Antwoord: niet waar, intelligentie is het resultaat van zowel ergerlijkheid als omgevingsinvloeden en
verandert gedurende het leven
wat is psychologie en wat is het niet?
Roediger et al. (1996) psychologie is de wetenschappelijke studie van de mentale processen en
gedrag. Zimbardo et al. (2009) psychologie de empirische studie van het gedrag en de mentale
processen.

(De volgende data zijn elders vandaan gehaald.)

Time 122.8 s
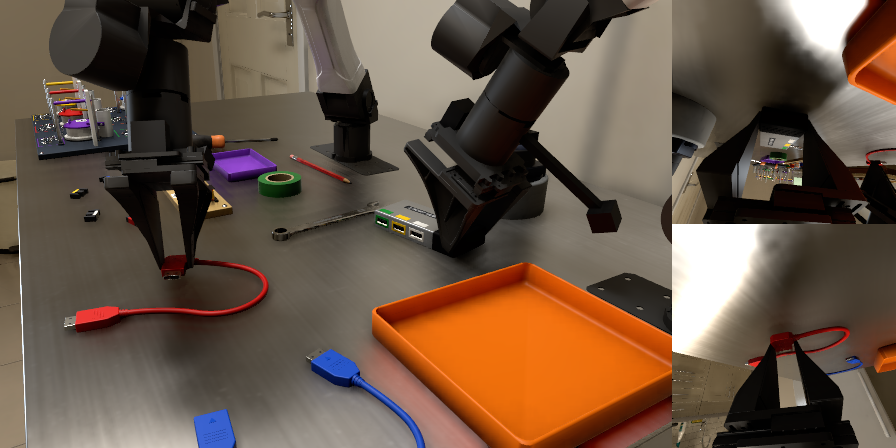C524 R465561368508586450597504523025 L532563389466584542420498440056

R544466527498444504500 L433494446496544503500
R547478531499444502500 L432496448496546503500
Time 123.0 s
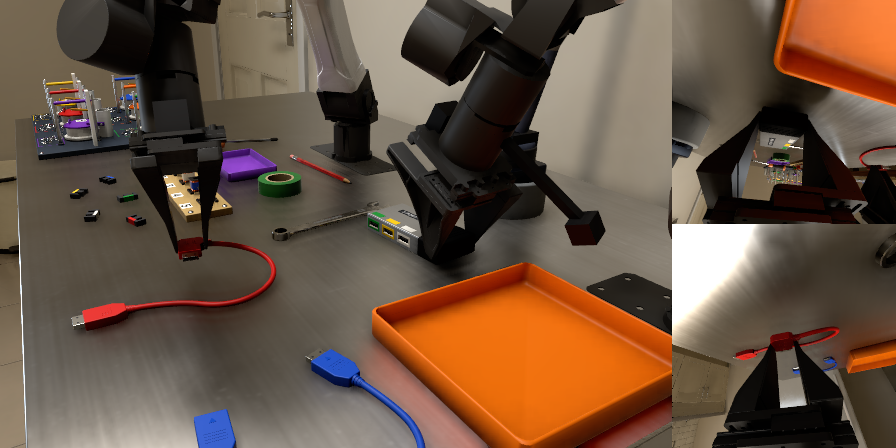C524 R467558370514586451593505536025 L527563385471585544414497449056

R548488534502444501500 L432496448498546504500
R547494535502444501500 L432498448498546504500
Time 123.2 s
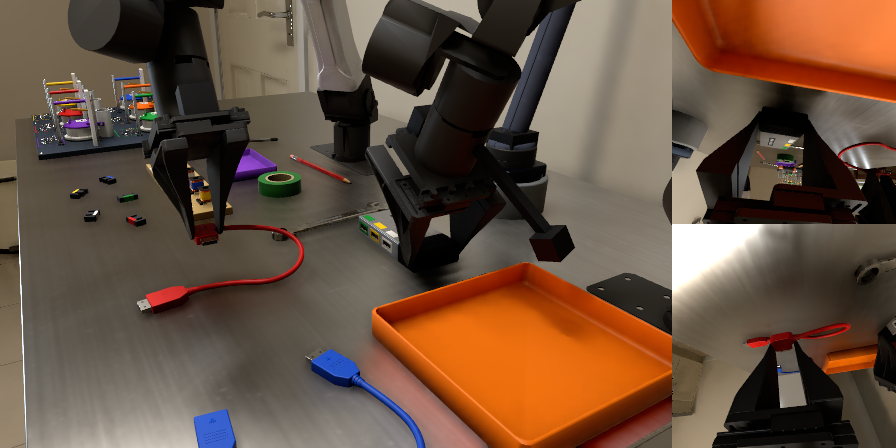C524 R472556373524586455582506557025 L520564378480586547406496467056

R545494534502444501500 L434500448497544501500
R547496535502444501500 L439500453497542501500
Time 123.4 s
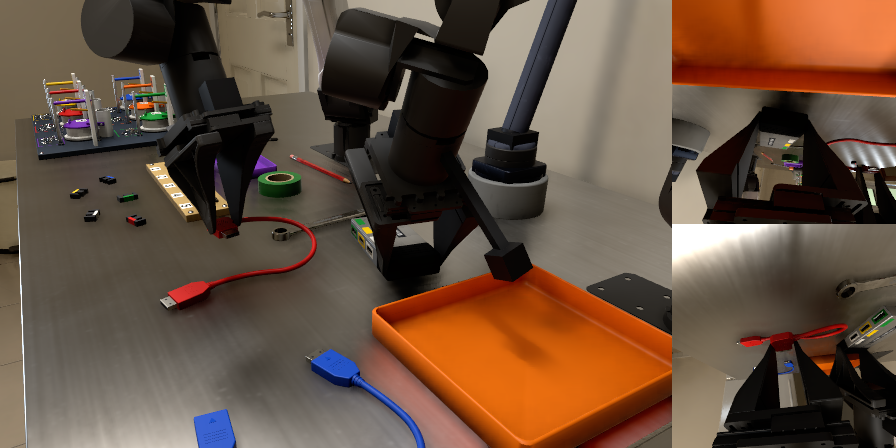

Ook andere wetenschappen bestuderen het gedrag: economie, criminologie, sociologie,…
Belangrijkste verschil is dat ze gebruik maken van verschillende methodes.
Psychologie betwist ongefundeerde uitspraken van pseudowetenschappelijke aard (= elke poging om
fenomenen uit de natuurlijke wereld te verklaren die niet gebaseerd is op empirische observatie of
op de wetenschappelijke methode bv. astrologie, grafologie toekomstvoorspelling)
40% tot 75% hecht geloof aan telepathie, helderziendheid,… recente studie van Daryl Bem over
voorspellen van toekomst. Na 90 jaar geen enkele wetenschappelijke evidentie voor extra sensory
perception.
het freud probleem minder dan 10% van de APA-leden onderschrijven de ideeën van Freud. Hij
leidde wetmatigheden af uit klinische gevalstudies. Nog minder onderschrijven ideeën van Jung (ze
waren artsen geen psychologen) al eens gehoord van Skinner, Hubel en Wiesel, Roger Sperry,
Herbert Simon, Kahneman en Tversky: ze hebben allemaal een nobelprijs gewonnen.
drie belangrijke kenmerken:
1) systematisch empirisme onderzoeksbenadering vertrekt van sensorische ervaring en observatie
als onderzoeksgegevens, geen gezagsargumenten (een argument proberen te ontkrachten door te
verwijzen naar een autoriteit) Poppers kritiek op de psychoanalyse van Freud (was niet
systematisch)
1
,2) publiek verifieerbare kennis eis van repliceerbaarheid, zelfde procedure = zelfde resultaten,
peer review (andere specialisten in het vakgebied beoordelen of het duidelijk is neergeschreven of
de juiste methode is gebruikt, of de resultaten juist geïnterpreteerd zijn,…)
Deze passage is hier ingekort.